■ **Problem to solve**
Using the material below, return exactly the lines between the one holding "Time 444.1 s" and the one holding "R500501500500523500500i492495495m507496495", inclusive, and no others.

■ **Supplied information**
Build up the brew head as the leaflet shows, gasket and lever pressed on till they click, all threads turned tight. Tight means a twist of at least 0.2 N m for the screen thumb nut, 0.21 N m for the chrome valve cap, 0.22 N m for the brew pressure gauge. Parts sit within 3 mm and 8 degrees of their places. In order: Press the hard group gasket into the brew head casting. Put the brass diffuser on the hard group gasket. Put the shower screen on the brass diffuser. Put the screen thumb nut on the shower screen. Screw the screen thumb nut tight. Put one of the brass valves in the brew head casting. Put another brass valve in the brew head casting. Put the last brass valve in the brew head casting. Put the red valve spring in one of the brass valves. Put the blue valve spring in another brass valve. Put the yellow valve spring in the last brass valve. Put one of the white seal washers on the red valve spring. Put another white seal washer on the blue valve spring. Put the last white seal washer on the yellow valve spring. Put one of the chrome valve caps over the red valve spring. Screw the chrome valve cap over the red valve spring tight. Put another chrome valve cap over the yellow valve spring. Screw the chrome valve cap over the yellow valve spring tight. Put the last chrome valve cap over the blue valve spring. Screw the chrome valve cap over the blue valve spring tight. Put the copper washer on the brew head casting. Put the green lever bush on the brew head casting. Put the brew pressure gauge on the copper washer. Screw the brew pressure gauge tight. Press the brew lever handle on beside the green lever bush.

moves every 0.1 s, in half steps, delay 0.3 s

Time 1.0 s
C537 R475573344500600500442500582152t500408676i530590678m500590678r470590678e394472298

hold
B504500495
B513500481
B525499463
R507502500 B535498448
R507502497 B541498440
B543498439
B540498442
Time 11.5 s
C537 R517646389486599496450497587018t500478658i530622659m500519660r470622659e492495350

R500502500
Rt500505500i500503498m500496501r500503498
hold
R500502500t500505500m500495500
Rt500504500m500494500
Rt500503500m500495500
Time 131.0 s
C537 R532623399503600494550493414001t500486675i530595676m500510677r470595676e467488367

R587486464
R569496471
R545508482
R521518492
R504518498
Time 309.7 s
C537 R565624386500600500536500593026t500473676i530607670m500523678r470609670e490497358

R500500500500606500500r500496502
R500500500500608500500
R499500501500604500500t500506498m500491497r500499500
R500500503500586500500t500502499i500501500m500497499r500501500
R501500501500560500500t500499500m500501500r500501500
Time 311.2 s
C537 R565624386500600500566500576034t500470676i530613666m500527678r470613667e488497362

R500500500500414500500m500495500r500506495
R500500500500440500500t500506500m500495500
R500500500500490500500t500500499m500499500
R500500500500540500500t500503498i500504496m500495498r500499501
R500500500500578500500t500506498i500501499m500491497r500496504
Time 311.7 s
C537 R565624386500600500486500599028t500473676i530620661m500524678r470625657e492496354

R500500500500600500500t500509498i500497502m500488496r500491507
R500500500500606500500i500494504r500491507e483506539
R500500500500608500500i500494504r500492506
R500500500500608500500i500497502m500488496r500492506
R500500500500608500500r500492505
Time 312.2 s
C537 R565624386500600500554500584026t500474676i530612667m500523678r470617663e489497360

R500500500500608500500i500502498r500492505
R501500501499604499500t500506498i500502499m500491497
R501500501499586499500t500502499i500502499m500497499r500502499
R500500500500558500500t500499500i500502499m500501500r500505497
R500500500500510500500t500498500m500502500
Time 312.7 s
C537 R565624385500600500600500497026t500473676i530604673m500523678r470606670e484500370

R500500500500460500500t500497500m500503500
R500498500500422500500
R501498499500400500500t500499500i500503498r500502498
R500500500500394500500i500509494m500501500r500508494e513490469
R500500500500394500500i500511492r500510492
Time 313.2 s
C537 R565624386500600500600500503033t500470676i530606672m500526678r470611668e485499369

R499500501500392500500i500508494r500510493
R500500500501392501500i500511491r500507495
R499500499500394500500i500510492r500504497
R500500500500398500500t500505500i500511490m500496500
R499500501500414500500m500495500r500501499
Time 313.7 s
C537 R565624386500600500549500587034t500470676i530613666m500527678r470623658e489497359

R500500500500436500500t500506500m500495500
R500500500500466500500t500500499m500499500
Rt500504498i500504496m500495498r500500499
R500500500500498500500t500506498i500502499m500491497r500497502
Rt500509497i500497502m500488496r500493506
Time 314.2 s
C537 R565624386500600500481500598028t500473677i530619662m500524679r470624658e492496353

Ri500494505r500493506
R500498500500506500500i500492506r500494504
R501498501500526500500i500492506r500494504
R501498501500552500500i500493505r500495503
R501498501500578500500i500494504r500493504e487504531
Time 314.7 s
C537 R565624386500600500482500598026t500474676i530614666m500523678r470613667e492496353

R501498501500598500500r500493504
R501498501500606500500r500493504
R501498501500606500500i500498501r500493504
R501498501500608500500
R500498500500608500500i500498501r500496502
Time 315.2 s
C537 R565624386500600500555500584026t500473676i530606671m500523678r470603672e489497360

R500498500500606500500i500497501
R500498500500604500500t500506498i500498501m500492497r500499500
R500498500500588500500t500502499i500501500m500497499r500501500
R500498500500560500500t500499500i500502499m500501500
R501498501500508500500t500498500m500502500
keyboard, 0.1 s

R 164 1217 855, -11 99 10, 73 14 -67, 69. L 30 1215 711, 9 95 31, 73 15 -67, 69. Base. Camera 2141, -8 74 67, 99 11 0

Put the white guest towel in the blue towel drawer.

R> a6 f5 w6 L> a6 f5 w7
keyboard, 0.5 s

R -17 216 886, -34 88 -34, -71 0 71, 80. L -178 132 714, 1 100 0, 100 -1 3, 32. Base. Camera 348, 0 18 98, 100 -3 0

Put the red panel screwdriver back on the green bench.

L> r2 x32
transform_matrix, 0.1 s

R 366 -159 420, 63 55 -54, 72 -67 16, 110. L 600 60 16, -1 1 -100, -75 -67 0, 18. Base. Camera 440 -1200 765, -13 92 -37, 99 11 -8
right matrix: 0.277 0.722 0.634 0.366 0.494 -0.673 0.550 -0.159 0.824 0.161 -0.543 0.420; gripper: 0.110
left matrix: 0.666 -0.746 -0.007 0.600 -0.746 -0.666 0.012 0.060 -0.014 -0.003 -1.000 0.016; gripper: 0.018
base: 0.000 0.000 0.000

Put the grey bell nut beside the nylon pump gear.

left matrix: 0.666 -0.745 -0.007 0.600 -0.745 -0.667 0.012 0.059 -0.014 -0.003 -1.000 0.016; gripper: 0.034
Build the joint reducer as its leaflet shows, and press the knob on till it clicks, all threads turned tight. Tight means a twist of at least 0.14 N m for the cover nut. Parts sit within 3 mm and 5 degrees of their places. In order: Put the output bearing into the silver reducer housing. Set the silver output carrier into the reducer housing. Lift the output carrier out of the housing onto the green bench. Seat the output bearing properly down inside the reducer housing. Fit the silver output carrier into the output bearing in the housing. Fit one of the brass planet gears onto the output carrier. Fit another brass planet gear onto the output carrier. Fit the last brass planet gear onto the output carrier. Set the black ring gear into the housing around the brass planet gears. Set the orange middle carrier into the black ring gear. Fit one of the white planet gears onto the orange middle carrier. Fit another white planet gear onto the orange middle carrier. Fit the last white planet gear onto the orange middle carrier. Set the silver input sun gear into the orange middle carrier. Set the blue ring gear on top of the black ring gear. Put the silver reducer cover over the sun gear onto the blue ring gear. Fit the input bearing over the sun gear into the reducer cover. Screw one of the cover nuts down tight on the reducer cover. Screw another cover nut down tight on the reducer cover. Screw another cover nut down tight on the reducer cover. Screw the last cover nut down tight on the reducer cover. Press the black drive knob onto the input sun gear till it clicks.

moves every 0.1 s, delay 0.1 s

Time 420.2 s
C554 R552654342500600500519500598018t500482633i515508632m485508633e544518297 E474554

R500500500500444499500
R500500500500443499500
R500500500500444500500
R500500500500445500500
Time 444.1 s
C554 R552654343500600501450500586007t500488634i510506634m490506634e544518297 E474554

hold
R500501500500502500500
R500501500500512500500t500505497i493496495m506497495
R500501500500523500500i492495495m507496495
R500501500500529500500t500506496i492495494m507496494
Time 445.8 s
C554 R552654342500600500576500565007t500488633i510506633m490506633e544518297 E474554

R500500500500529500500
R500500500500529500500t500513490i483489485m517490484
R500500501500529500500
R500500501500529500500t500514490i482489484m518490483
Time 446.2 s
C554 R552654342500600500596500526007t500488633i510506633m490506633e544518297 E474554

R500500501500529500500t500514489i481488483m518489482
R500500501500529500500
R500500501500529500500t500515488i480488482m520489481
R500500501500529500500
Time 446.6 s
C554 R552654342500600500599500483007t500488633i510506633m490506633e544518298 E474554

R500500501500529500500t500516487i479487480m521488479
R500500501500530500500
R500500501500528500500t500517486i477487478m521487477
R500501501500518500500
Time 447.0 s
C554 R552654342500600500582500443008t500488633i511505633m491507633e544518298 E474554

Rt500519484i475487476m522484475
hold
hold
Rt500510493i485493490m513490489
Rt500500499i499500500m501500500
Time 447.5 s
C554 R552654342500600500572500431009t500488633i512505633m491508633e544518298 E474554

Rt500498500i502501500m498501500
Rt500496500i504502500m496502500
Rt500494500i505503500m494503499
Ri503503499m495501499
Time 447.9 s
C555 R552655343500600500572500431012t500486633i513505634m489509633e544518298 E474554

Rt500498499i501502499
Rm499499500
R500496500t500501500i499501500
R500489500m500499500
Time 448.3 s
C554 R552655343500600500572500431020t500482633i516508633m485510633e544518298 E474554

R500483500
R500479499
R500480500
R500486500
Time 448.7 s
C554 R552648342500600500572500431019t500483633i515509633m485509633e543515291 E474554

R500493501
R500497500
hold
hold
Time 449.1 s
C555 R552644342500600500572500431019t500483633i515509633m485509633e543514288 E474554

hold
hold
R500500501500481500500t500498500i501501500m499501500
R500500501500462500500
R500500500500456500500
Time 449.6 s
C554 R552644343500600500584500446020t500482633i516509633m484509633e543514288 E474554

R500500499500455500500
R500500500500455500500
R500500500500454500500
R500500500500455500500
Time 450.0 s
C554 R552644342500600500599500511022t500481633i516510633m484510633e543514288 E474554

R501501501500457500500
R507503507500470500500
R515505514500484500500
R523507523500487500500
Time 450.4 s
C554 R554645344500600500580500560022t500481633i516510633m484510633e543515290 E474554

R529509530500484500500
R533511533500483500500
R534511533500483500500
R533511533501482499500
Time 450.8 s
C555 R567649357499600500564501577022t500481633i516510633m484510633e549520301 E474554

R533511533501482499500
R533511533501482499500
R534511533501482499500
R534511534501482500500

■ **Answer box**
Time 444.1 s
C554 R552654343500600501450500586007t500488634i510506634m490506634e544518297 E474554

hold
R500501500500502500500
R500501500500512500500t500505497i493496495m506497495
R500501500500523500500i492495495m507496495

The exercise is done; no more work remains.